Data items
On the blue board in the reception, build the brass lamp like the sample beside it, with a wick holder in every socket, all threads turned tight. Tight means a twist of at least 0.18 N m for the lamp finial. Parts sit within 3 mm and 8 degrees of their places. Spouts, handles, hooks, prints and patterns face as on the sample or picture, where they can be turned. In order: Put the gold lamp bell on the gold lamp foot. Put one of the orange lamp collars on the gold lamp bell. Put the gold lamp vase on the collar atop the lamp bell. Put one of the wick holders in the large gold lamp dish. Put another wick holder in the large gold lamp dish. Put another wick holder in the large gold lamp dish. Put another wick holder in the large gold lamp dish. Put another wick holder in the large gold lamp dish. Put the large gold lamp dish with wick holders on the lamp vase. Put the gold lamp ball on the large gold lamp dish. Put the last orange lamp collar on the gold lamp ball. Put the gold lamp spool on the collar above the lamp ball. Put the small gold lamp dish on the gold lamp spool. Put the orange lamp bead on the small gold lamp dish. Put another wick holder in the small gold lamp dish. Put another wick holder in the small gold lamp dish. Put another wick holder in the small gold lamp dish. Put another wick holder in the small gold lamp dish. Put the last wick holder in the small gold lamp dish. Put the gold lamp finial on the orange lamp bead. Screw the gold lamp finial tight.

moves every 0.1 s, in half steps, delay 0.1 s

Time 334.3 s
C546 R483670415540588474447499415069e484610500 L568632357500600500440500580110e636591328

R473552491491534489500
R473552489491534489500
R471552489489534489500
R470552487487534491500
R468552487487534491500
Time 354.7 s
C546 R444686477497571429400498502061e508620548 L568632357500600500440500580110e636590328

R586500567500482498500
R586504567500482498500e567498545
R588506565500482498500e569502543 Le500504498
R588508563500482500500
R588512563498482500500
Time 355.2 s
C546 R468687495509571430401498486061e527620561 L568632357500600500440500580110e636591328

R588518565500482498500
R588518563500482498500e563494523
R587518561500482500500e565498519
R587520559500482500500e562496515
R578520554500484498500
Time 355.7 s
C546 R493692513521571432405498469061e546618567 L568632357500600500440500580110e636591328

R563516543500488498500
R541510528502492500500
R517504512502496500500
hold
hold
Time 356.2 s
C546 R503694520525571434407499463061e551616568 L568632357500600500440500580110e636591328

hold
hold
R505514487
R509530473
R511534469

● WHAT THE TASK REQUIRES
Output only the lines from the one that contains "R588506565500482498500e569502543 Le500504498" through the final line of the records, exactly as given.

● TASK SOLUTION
R588506565500482498500e569502543 Le500504498
R588508563500482500500
R588512563498482500500
Time 355.2 s
C546 R468687495509571430401498486061e527620561 L568632357500600500440500580110e636591328

R588518565500482498500
R588518563500482498500e563494523
R587518561500482500500e565498519
R587520559500482500500e562496515
R578520554500484498500
Time 355.7 s
C546 R493692513521571432405498469061e546618567 L568632357500600500440500580110e636591328

R563516543500488498500
R541510528502492500500
R517504512502496500500
hold
hold
Time 356.2 s
C546 R503694520525571434407499463061e551616568 L568632357500600500440500580110e636591328

hold
hold
R505514487
R509530473
R511534469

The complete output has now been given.